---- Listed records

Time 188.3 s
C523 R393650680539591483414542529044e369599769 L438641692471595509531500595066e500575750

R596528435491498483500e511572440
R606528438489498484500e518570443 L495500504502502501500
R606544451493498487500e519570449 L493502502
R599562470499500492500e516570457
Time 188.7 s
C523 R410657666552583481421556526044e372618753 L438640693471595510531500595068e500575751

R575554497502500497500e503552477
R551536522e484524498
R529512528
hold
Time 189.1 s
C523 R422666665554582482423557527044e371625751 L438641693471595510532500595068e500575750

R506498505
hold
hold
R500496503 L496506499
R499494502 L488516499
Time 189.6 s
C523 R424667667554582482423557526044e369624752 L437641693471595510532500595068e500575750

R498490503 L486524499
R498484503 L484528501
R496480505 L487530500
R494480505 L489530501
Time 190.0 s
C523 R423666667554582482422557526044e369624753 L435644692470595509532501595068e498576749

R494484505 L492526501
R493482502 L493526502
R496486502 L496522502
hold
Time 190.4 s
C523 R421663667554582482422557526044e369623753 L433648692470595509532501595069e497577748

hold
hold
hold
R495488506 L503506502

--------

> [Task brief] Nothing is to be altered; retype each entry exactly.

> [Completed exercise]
Time 188.3 s
C523 R393650680539591483414542529044e369599769 L438641692471595509531500595066e500575750

R596528435491498483500e511572440
R606528438489498484500e518570443 L495500504502502501500
R606544451493498487500e519570449 L493502502
R599562470499500492500e516570457
Time 188.7 s
C523 R410657666552583481421556526044e372618753 L438640693471595510531500595068e500575751

R575554497502500497500e503552477
R551536522e484524498
R529512528
hold
Time 189.1 s
C523 R422666665554582482423557527044e371625751 L438641693471595510532500595068e500575750

R506498505
hold
hold
R500496503 L496506499
R499494502 L488516499
Time 189.6 s
C523 R424667667554582482423557526044e369624752 L437641693471595510532500595068e500575750

R498490503 L486524499
R498484503 L484528501
R496480505 L487530500
R494480505 L489530501
Time 190.0 s
C523 R423666667554582482422557526044e369624753 L435644692470595509532501595068e498576749

R494484505 L492526501
R493482502 L493526502
R496486502 L496522502
hold
Time 190.4 s
C523 R421663667554582482422557526044e369623753 L433648692470595509532501595069e497577748

hold
hold
hold
R495488506 L503506502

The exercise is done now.